Visitors to cities such as Abu Dhabi, Doha, and Dubai are likely to encounter a near-constant state of change. Building construction continues apace, even during the current economic downturn. It will eventually lead to better transportation systems, less traffic, and more energy-efficient buildings. But in the short term, it means that each city’s landscape is different from one day to the next. The footpath that a frequent traveler might have taken last week from the airport terminal to the taxi stand is now blocked by scaffolding; the road to the hotel has been plowed over and the taxi is forced to take a detour. The taxi drivers are likely to be confused by the routes, as they are often recent immigrants who don’t yet know the area and are also perplexed by its constant evolution. And yet, such inconveniences are directly linked to the region’s economic dynamism, which has drawn so many people there in the first place. The paradox of travel in these countries, growing more difficult as it attracts more people, is a metaphor for the nature of development in the Gulf states, and by extension in all rapidly emerging economies.

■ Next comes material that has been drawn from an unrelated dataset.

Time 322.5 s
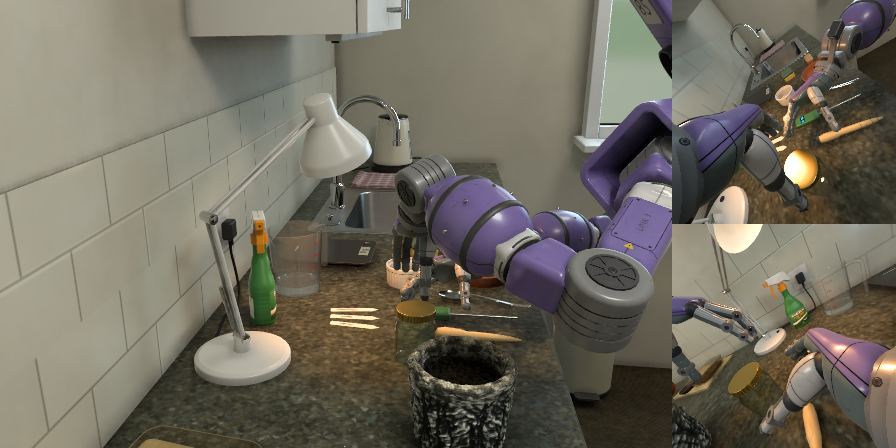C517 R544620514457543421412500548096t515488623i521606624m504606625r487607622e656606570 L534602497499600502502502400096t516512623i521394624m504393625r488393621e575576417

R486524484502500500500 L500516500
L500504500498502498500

The more rapidly a country moves toward industrialization, the more powerful the constraints and counterbalances that seem to hold it back. System dynamics pioneer Jay Forrester coined the phrase “limits to growth” in the late 1960s to describe such phenomena. The harder a complex system is pushed, the more it resists — often in unpredictable, nonlinear ways. Frequently, the push-back is experienced as a seemingly unrelated symptom: a traffic jam, a labor shortage, or a mysterious inability to reach a critical goal. The challenge facing any emerging economy is to find a way to balance opposing forces in the midst of rapid development: to enjoy the benefits of growth with as few side effects and unintended consequences as possible.

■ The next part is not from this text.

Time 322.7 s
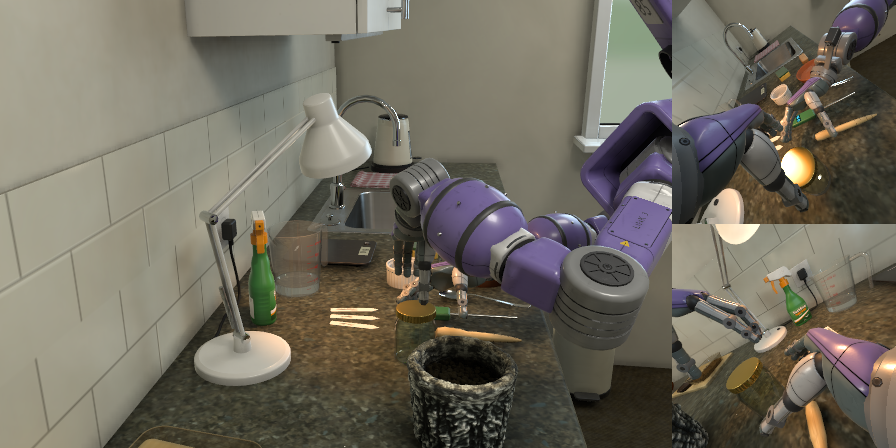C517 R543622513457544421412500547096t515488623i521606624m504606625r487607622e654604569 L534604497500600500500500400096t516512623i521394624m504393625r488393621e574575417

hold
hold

Since 1998, the nations of the Gulf Cooperation Council (GCC) — Bahrain, Kuwait, Oman, Qatar, the Kingdom of Saudi Arabia, and the United Arab Emirates (UAE) — have become a kind of laboratory experiment in meeting the challenges of balance. Together, they provide the world with one of its most prominent examples of rapidly accelerating economic growth. In the space of a few years, they built up manufacturing, finance, and service industries and started to establish a sustainable middle class. They consciously set out to develop the legal and technological infrastructure of fully industrialized nations, without losing their close-knit cultural identity and political stability. And though they have a common culture, they are also diverse states, with different industries and different approaches to growth.

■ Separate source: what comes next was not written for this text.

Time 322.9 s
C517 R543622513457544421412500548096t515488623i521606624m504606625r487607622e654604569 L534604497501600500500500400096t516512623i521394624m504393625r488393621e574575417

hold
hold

In “Oasis Economies” (s+b, Spring 2008), we described the rapid economic growth of the GCC in recent years, and its impact on the Middle East and the world at large. Since then, economic crisis has affected these countries; they are wrestling visibly with constraints and resource gaps that might have seemed unimaginable a year ago. But the aspirations of the region have not faltered. The GCC states’ sovereign wealth funds (SWFs) remain major global investors, and the states continue to be models of rapid development that are closely watched and emulated. After the first dozen years of this experiment, one primary lesson is clear: The forces of growth and reaction are interdependent, and every growth spurt is likely to be accompanied by some unexpected setback. Leaders of governments and businesses in emerging markets everywhere would do well to understand these forces and their impact, so they can more effectively steer the growth of their economies.